Weiteres Thema im Ausschuss war die geplante EU-Richtlinie zum Urheberrecht, die von den Oppositionsparteien kritisch gesehen wird. Die Beratungen über einen von den NEOS dazu eingebrachten Entschließungsantrag wurde jedoch vertagt. Laut Justizminister Josef Moser wird es am 13. Dezember eine nächste Verhandlungsrunde auf EU-Ebene geben.

EGMR übt immer wieder Kritik an Haftbedingungen

Basis für die Entschließung zum Thema „Haft in der Heimat“ bildete eine ÖVP-FPÖ-Initiative ( 512/A(E) ). Susanne Fürst (FPÖ) wies in der Debatte darauf hin, dass mehr als die Hälfte der Insassen in österreichischen Gefängnissen AusländerInnen sind. Dieser hohe Ausländeranteil verursache vielfältige Probleme, meinte sie. Es gehe nicht nur um Sprach- und Kommunikationsschwierigkeiten, auch die Aggressivität in den Gefängnissen und Angriffe auf JustizwachebeamtInnen hätten zugenommen. Die Überstellung von Haftinsassen in ihre Heimatländer sei daher sowohl im Interesse der ÖsterreicherInnen als auch der Betroffenen, da die Chance auf Resozialisierung steige.

Von Seiten der Opposition bekundeten Harald Troch (SPÖ), Alma Zadić (JETZT) und Nikolaus Scherak (NEOS) Zustimmung zur Initiative. Die Idee sei nicht neu, sagte Troch, bereits die frühere Justizministerin Maria Berger habe erste Schritte in die Wege geleitet. Wichtig ist es für Troch und Zadić nun, dass die Regierung konkrete Umsetzungsschritte setzt, schließlich sei diese „sehr stark im Ankündigen“, meinte Troch.

NEOS-Abgeordneter Scherak gab zu bedenken, dass familiärer Kontakt für Haftinsassen im Heimatland einfacher sei. Allerdings ist ihm wichtig, dass in ausländischen Haftanstalten menschenrechtliche Standards eingehalten werden. Er begrüßte es daher ausdrücklich, dass dieser Punkt von der Entschließung mitumfasst ist.

Wie Gudrun Kugler (ÖVP) hervorhob, gelangen immer wieder Fälle zum Europäischen Menschengerichtshof (EGMR), die belegen, dass Menschenrechte in Haftanstalten nicht eingehalten werden. Die aufgezeigten Problemen reichen ihr zufolge von zu wenig Platz für Häftlinge über mangelnde Hygiene und fehlende medizinische Versorgung bis hin zu wiederholten Leibesvisitationen und Isolationshaft.

Derartige Probleme sind laut Justizminister Josef Moser mit ein Grund, warum Österreich verhältnismäßig wenige ausländische Straftäter zur Haftverbüßung in ihr Heimatland überstellt. Heuer sind es bis zum Stichtag 20. November exakt 98 Personen gewesen, davon 41 Rumänen und 12 Slowaken. Es müsse in jedem Fall einzeln geprüft werden.
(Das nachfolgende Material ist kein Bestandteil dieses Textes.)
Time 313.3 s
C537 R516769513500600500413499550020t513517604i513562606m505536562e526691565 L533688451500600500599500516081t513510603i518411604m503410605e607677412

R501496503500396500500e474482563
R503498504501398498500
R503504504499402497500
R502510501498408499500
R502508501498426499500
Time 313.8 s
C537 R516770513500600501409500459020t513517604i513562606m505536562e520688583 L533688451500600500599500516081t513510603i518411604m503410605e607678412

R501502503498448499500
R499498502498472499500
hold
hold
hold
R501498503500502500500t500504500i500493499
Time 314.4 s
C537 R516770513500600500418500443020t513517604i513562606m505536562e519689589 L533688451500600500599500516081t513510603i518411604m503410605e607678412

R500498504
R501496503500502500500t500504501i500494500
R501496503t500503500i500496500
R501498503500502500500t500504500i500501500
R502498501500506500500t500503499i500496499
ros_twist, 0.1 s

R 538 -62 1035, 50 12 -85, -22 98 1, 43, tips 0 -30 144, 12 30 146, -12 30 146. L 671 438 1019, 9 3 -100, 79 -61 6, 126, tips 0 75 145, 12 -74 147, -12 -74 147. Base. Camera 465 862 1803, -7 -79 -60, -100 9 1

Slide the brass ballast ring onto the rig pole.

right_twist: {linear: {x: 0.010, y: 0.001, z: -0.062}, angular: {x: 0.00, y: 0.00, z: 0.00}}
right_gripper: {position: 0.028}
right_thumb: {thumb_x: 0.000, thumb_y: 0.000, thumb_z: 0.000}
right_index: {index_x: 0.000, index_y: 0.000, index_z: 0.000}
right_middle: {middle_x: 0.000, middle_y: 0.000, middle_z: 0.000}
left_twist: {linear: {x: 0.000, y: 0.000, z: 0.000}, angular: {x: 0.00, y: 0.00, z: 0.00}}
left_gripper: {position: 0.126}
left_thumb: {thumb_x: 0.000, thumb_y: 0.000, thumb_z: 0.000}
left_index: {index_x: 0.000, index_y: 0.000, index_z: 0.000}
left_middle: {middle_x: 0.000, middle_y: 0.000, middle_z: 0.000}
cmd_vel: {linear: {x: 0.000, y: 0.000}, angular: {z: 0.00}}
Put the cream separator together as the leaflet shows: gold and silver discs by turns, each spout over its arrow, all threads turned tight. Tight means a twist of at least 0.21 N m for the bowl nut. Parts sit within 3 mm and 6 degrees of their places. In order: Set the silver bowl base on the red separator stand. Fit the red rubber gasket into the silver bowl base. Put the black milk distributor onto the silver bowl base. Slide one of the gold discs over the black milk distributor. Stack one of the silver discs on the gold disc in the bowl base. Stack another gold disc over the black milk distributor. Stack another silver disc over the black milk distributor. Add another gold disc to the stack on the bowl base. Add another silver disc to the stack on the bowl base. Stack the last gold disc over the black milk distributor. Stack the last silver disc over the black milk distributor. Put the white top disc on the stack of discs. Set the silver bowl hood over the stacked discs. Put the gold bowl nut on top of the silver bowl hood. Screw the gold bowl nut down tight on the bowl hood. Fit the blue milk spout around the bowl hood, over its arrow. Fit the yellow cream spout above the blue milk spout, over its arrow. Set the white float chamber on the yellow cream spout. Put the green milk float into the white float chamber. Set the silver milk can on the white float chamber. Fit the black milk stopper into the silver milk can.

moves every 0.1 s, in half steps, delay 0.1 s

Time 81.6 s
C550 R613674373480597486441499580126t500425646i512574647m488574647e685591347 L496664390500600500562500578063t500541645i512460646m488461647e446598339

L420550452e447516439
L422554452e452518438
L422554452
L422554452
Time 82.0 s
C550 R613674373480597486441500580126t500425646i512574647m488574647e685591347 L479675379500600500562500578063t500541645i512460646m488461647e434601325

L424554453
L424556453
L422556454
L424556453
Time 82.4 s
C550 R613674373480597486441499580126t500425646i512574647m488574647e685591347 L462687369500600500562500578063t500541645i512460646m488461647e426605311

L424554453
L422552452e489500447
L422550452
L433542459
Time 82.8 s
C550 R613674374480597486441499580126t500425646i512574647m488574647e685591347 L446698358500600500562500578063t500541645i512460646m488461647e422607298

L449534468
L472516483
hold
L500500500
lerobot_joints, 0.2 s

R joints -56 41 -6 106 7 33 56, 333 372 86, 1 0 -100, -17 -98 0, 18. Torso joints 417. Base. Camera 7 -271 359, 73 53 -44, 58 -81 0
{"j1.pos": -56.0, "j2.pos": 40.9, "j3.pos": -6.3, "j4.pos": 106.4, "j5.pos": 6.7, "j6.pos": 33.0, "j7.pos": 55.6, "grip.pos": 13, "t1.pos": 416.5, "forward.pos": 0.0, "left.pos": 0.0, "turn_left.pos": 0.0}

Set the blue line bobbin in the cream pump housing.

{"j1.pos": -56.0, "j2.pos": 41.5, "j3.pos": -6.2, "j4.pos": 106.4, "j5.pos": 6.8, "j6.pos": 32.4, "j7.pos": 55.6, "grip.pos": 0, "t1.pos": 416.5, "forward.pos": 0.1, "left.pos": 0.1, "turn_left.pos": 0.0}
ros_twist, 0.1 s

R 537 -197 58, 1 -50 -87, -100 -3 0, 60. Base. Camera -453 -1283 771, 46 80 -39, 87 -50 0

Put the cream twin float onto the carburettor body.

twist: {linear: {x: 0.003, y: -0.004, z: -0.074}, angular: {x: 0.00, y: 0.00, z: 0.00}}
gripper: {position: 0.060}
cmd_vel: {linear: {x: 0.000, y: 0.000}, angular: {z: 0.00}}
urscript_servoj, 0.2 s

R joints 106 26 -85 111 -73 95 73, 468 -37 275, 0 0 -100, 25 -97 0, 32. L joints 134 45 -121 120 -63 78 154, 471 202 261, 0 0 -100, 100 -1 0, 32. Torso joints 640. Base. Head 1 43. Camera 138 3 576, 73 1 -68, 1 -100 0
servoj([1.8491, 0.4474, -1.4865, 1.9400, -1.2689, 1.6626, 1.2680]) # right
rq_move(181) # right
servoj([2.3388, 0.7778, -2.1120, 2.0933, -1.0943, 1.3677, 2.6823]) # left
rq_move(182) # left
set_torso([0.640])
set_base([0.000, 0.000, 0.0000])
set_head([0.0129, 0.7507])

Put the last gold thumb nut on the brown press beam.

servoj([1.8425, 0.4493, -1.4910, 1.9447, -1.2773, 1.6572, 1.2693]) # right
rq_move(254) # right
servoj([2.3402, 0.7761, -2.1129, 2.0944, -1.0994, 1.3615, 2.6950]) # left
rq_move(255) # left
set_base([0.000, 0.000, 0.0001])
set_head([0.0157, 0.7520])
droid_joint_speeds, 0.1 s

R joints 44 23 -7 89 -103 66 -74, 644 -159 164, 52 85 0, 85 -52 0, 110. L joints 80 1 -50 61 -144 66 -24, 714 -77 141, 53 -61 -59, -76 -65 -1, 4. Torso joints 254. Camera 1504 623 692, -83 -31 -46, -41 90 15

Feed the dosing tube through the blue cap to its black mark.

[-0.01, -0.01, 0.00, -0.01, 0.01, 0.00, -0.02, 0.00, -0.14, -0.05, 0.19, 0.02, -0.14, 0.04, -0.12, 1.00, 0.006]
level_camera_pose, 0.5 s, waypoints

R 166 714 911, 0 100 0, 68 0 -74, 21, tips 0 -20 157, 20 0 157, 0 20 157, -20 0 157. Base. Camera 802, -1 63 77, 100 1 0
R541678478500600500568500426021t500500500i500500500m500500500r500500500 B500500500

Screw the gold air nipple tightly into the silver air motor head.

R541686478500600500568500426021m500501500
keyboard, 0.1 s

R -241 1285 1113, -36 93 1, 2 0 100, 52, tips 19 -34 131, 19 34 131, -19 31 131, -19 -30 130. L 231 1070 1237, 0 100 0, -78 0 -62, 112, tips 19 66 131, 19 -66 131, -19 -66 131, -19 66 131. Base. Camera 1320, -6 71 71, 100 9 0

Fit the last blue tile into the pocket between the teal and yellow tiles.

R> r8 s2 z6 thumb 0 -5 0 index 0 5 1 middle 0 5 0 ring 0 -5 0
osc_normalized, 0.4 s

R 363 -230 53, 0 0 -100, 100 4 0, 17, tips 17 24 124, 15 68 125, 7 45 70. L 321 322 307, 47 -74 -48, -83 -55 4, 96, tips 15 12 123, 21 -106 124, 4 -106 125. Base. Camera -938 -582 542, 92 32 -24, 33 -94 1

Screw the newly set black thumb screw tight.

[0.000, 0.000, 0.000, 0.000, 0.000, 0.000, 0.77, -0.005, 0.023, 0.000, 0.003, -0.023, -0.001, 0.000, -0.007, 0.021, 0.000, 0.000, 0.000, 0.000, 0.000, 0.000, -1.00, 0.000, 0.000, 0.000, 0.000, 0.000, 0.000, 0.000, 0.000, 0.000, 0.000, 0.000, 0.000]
Immer wieder in der Kritik stehen laut Moser etwa Bulgarien, Rumänien, die Slowakei, Serbien und Ungarn. Er will in diesem Sinn auf ein gemeinsames Bekenntnis der EU-Länder zu angemessenen Standards in Haftanstalten hinarbeiten. Überdies sei man auf EU-Ebene gerade dabei zu eruieren, inwieweit EU-Mittel für eine Verbesserung von Haftbedingungen locker gemacht werden können. Da der Strafvollzug nicht in das Primärrecht der EU falle, sei eine unmittelbare Finanzierung aus dem EU-Budget nämlich nicht möglich. Vorstellen kann sich Moser etwa, Mittel im Rahmen der Regionalförderung oder für Deradikalisierung zur Verfügung zu stellen. Aktuell in Verhandlung steht laut Moser derzeit auch ein Übernahme-Abkommen mit Marokko, vor einem Abschluss müssten jedoch noch Datenschutzfragen gelöst werden.

NEOS sehen geplante EU-Richtlinie zum Urheberrecht problematisch

Was das Urheberrecht betrifft, bewerten die NEOS die geplante EU-Richtlinie in einigen Punkten als höchst problematisch und bringen das auch in einem Entschließungsantrag ( 493/A(E) ) zum Ausdruck. Ein automatisiertes Filtern von Nutzerinhalten vor deren Veröffentlichung komme einer Zensur gleich und greife unverhältnismäßig in die Meinungs- und Informationsfreiheit der BürgerInnen ein, macht Nikolaus Scherak etwa gegen so genannte „Uploadfilter“ mobil. Auch dem Leistungsschutzrecht in Form einer „Link-Steuer“ für auf Nachrichtenplattformen angerissene Medienberichte kann er nichts abgewinnen.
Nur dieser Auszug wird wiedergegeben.